Figure 2: Schematic of DynLMC generation, where inter-channel relationships evolve over time, capturing both smooth drift and sudden regime shifts.
Experimental Evaluation
Synthetic Data Generation
The DynLMC framework enables generation of rich, large-scale synthetic datasets reflecting realistic multivariate temporal structures at scale (e.g., 1,500 sequences, 160 variables, 1,024 timesteps/sample). Variants include isolated drift, lag, and regime shift, as well as combined mixtures with naive and Bayesian-optimized weights. The generator’s code is made available and readily integrates into standard foundation model pipelines.
Downstream Forecasting: Zero-Shot and Fine-Tuning
The empirical study benchmarks three FMTS backbones—TimePFN, iTransformer, and Chronos-2—each fine-tuned on DynLMC-generated data. The evaluation spans nine diverse real-world benchmarks: ECL, ETTh1/2, ETTm1/2, Exchange, Solar, Traffic, and Weather.
Results
- For TimePFN and iTransformer, DynLMC fine-tuning consistently improves zero-shot MAE on real datasets. Notably, Combined and Regime Shift variants yield the greatest number of test set wins, with improvements particularly strong in highly multivariate settings (ECL, Traffic, Weather).

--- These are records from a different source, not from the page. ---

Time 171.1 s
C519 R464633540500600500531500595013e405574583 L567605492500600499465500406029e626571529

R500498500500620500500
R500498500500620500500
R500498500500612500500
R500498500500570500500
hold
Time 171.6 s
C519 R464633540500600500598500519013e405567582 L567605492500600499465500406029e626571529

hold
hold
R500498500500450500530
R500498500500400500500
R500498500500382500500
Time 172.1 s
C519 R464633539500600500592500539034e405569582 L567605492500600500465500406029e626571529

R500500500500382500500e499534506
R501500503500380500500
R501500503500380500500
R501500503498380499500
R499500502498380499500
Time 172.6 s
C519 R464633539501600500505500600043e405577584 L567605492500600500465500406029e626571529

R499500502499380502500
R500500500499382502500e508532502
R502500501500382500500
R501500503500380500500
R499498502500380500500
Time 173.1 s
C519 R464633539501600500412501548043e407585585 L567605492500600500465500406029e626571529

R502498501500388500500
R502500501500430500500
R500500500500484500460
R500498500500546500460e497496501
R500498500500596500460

- Chronos-2 exhibits smaller—but still positive—marginal gains. The limited improvement is attributed to its pretraining already including synthetic multivariate data with evolving dependencies, underscoring the diminishing returns when such structure is already present.

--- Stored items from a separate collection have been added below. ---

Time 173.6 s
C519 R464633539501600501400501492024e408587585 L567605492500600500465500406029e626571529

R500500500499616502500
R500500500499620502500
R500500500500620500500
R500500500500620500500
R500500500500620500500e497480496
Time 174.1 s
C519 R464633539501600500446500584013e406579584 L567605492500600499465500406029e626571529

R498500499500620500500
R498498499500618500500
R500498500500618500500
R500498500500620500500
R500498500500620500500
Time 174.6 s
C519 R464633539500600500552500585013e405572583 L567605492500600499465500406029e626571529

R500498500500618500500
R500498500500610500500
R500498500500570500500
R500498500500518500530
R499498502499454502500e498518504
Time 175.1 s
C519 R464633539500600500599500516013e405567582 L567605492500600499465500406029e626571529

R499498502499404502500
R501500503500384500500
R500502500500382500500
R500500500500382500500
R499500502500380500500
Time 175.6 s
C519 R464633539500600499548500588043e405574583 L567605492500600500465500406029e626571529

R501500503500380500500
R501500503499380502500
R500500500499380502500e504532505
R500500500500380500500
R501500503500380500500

- Bayesian-optimized synthetic data mixtures confer additional improvements in several settings over naive mixing, highlighting the utility of data-centric generative optimization for maximizing downstream performance.
Implications
DynLMC concretely demonstrates that modelling dynamic, nonstationary inter-variable dependencies in synthetic multivariate time series is critical for realistic pretraining of FMTS. Enhanced synthetic realism directly translates to more robust, transferable, and annotation-efficient foundation models, improving adaptation in low-resource and distributionally-shifted scenarios. The Bayesian optimization strategy for mixture generation further indicates that the utility of synthetic data can be actively maximized by tailoring the data distribution to specific downstream tasks.

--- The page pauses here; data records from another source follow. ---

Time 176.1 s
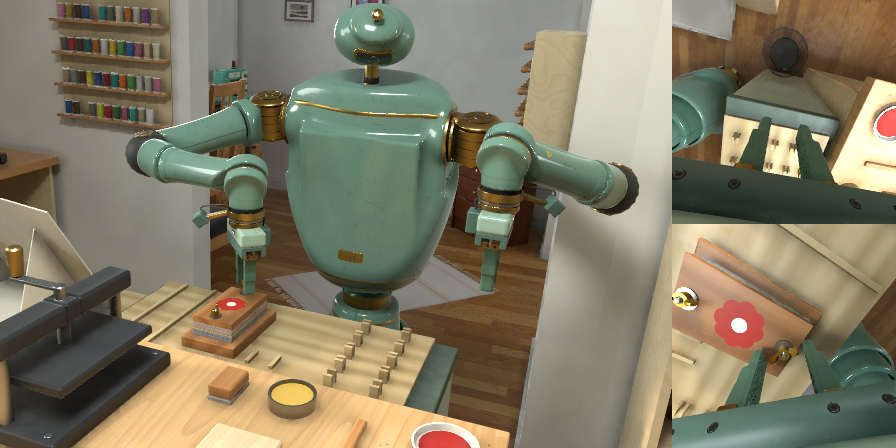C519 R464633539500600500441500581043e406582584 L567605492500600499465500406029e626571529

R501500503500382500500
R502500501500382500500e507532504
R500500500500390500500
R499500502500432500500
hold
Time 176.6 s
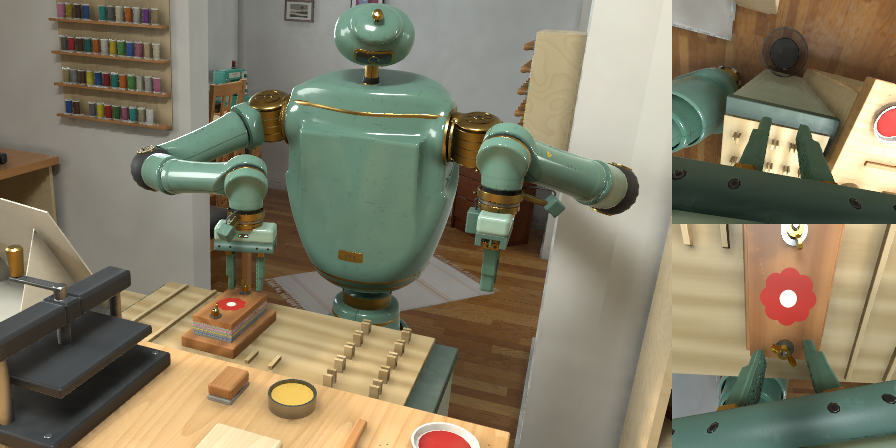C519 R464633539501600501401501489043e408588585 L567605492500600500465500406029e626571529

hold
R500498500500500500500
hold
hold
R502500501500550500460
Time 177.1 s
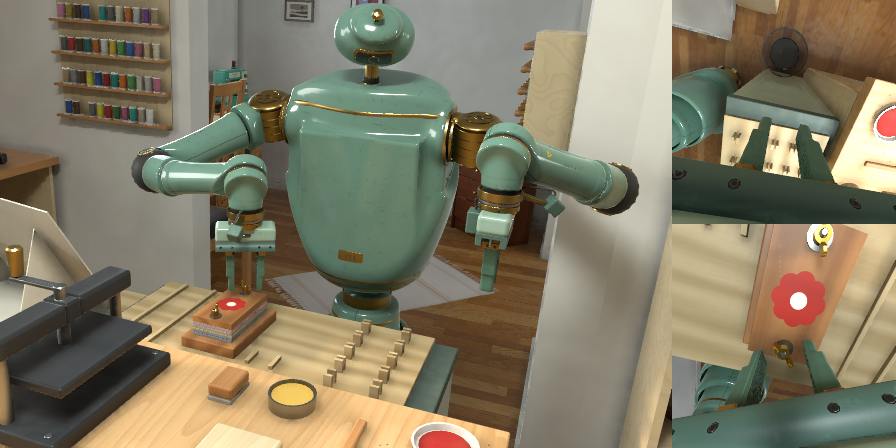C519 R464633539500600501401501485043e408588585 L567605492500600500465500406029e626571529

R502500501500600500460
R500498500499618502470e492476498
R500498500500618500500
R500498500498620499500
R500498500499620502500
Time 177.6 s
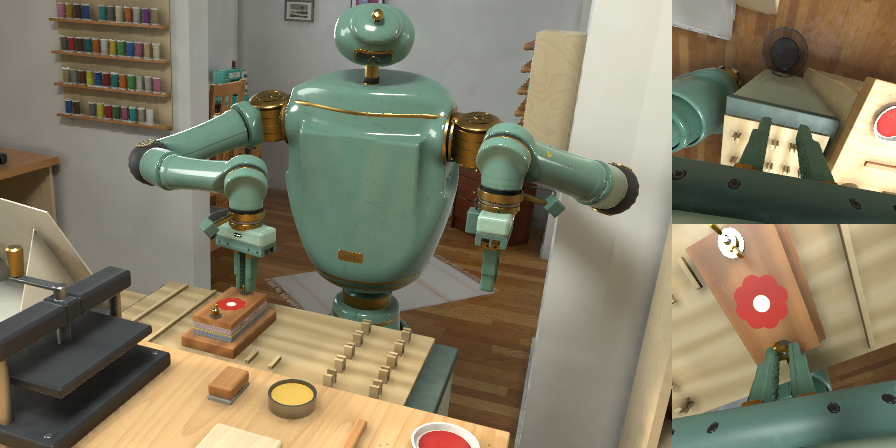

Practically, these findings advocate for the use of dynamic synthetic data engines—such as DynLMC—in time series model pretraining pipelines, especially as FMTS methods are scaled to increasingly complex or privacy-sensitive domains. Theoretically, DynLMC provides a formal link between the statistical properties of synthetic data and the out-of-distribution generalization of neural forecast architectures. Future research could extend DynLMC with additional nonstationarities, hierarchical or graph-based dependencies, and automated generator adaptation via feedback from downstream validation.
Conclusion
DynLMC advances the state of the art in synthetic multivariate time series generation, bridging the realism gap between static synthetic data and real-world signals by modeling smooth drift, regime shifts, and lagged dependencies. Empirical analyses show robust, consistent improvements in FMTS performance after fine-tuning on DynLMC data, emphasizing the importance of realistic inter-channel dynamics for transferable foundation models. The framework lays the groundwork for more sophisticated, task-adaptive, and data-centric synthetic pretraining approaches for time series AI.